Her voice is tiny and distant-sounding. I follow it to the space beneath her bed, where she’s laying, her knees pulled up to her chest.

“Mom, what are you –”

“It’s safer here,” she says. “Can you come under?”

“You’d be more comfortable on the bed –”

“No!” She shrieks, pressing her hands over her ears. “No, no, I can’t! You can’t make me!”

“Okay, okay,” I soothe her, and press myself flat. I inch over the dusty carpet, the box spring pressing into my ribs, and grab her hand. “It’s okay. I’m here. I’ll stay under here with you.”

Her panic fades, and she slowly nods off, clutching my fingers with her own trembling, ice cold ones. Sometimes she’ll whimper in her sleep words I can’t understand or don’t want to and all I can think about is how I would’ve probably murdered the guy if I’d been there. I should’ve been there. I should’ve been with her instead of at Dad’s. I should’ve protected her, should’ve seen the signs when I visited for Christmas, should’ve –

“I’m sorry,” she whispers in her sleep, childlike and small. I wrap my arms around her and pull her into my chest, and drift uneasily into sleep with the smell of lavender and sadness in my nose.

 

***

 

School on a Monday after a party is really awkward. A lot of people know something embarrassing happened but no one can remember what exactly. Somebody used too much teeth while kissing somebody’s girlfriend and maybe someone forgot to tell someone they’d broken up and maybe someone put a Mentos in their ex-boyfriend’s coke and rum. Or maybe some guy and girl hooked up, and his dick was too small. Somebody’s dick is always too small.

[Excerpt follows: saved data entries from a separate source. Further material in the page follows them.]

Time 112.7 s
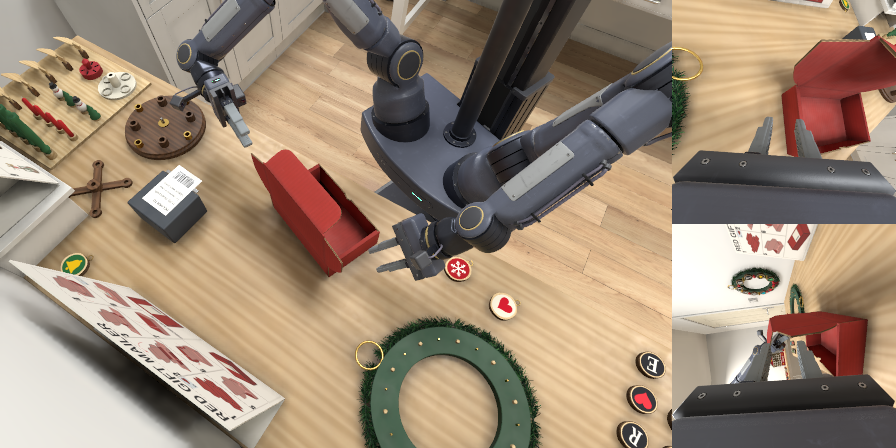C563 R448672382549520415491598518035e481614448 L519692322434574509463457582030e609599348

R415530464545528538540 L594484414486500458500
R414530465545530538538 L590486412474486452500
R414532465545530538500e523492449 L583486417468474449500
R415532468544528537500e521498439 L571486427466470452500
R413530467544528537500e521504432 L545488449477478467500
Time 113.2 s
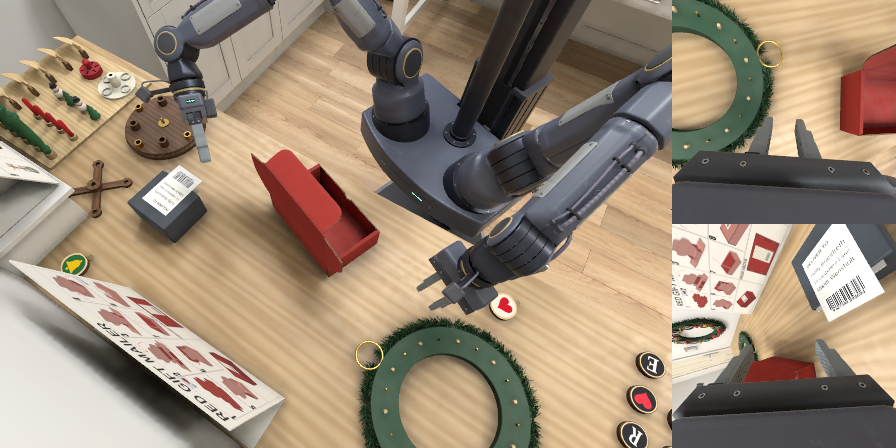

“That’s what I’ll do!” I exclaim halfway through a heinously practical tuna sandwich. “I’ll spread a rumor his dick is small. That’s the only thing guys care about – their dicks. I’ll hit him where it hurts most, metaphorically and also non-metaphorically.”

Kayla raises an eyebrow and nibbles her baby carrots. “Do you really hate him that much?”

I pulled into the parking lot today and she was waiting for me, all tentative and smiley. And now she’s eating lunch with me! It’s a miracle worthy of the Book of Revelations. It’s the very first entry in my Book of Fuck-Ups-With-A-Semi-Happy-Ending, anyway. She’s as tender as a rabbit and loyal as a dog and very, very into a certain icy pig, but that can be corrected. Hopefully without firearms.